Journal Entry: Sunday, October 7th


          I feel numb and exhausted. I didn’t even want to sing during the rest hymns of General Conference today. I usually love singing the rest hymns. I still think I’m in denial, however, about how I’m feeling. … Guess I’d better quit trying to understand why I’m feeling this way and just face it and work through it. “The pressure of my life [are just] weighing me down,” as Lolly on The Weed said yesterday. I like what she has to say, and I like what a friend told her, “You know that you don’t have to earn God’s love. He doesn’t determine His love for you with a tally sheet of all your good deeds.” And the outcome of hearing her friend tell her that is also relieving to me: 
“It all comes down to my personal relationship with Heavenly Father. He loves me unconditionally and I love Him. I show my love for Him through my actions. I am obedient to His commandments and I serve His children in need. I do this not because I’m worried about what other people might think. Not because I’m trying to earn His love. I do what I do because I love Him. That, in and of itself, is enough to relieve my burdens.”
I’ve thought about Unconditional Love off and on through the years. I’m not sure that Mormons do such a great job of communicating it to others, the DUTY speaks so loudly sometimes. I wonder if the world doesn’t wonder about all of our Duties as Pollyanna did:
Pollyanna sighed now—she believed she was going to hate that word—duty. "Aunt Polly, please," she called wistfully, "isn't there ANY way you can be glad about all that—duty business?"
Duty has certainly been speaking very, very loudly to me lately, and it is a powerful force for action.

But maybe Love should speak louder.

~vbb

Friday, August 10, 2012

A Great question of Necessity

When does a luxury legitimately (i.e. in God's eyes) become a necessity?

When does buying clothes, electronics, or taking a trip or time and money for leisure cross this line?

How do we know when something is an extravagance or something that just gives us breathing room to keep going when life is otherwise all about holding your breath and just hanging on?

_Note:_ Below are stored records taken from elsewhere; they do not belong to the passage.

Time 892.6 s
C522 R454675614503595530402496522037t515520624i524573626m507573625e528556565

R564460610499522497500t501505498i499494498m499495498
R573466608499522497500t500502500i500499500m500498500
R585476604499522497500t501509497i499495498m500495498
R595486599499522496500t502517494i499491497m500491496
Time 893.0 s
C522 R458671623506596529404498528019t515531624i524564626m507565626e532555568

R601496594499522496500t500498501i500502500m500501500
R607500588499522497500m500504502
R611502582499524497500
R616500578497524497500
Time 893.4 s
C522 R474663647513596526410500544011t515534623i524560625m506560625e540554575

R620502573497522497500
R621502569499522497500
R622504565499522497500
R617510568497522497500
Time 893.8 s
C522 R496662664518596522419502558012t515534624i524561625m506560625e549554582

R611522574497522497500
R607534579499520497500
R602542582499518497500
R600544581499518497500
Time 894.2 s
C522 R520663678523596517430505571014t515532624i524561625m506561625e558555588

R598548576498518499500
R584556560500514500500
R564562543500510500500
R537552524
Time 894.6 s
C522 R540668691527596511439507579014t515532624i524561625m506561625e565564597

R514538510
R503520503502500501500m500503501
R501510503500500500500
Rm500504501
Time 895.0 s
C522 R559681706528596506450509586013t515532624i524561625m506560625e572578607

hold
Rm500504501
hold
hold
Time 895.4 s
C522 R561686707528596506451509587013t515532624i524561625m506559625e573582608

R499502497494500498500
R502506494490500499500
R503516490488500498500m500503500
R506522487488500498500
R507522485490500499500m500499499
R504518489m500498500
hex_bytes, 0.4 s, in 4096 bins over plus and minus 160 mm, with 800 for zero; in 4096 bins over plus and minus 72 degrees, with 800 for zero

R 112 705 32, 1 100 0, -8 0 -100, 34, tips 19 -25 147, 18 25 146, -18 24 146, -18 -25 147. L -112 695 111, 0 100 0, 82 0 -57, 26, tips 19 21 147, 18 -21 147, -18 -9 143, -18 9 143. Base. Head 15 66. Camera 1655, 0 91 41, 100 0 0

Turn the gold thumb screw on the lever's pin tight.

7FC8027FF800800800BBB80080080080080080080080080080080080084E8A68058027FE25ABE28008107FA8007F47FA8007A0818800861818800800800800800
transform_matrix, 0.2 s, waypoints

How can we possibly answer these questions for other people?

~vbb

Tuesday, July 31, 2012

Timely Truth for an Overworked Worry Wart

Risk, fear and worry  
by Seth Godin Jul 24, 2012  
They're not the same.  
Risk is all around us. When we encounter potential points of failure, we're face to face with risk. And nothing courts risk more than art, the desire to do something for the first time--to make a difference.  
Fear is a natural reaction to risk. While risk is real and external, fear exists only in our imagination. Fear is the workout we give ourselves imagining what will happen if things don't work out.  
And worry? Worry is the hard work of actively (and mentally) working against the fear. Worry is our effort to imagine every possible way to avoid the outcome that is causing us fear, and failing that, to survive the thing that we fear if it comes to fruition.  
If you've persuaded yourself that risk is sufficient cause for fear, and that fear is sufficient cause for worry, you're in for some long nights and soon you'll abandon your art out of exhaustion. 
On the other hand, you can choose to see the three as completely separate phenomena, and realize that it's possible to have risk (a good thing) without debilitating fear or its best friend, obsessive worry.  
Separate first, eliminate false causation, then go ahead and do your best work. 
So timely. My worries and my fears need a permanent vacation, especially now as our family faces even more uncertainty. Hopefully this will help others as well.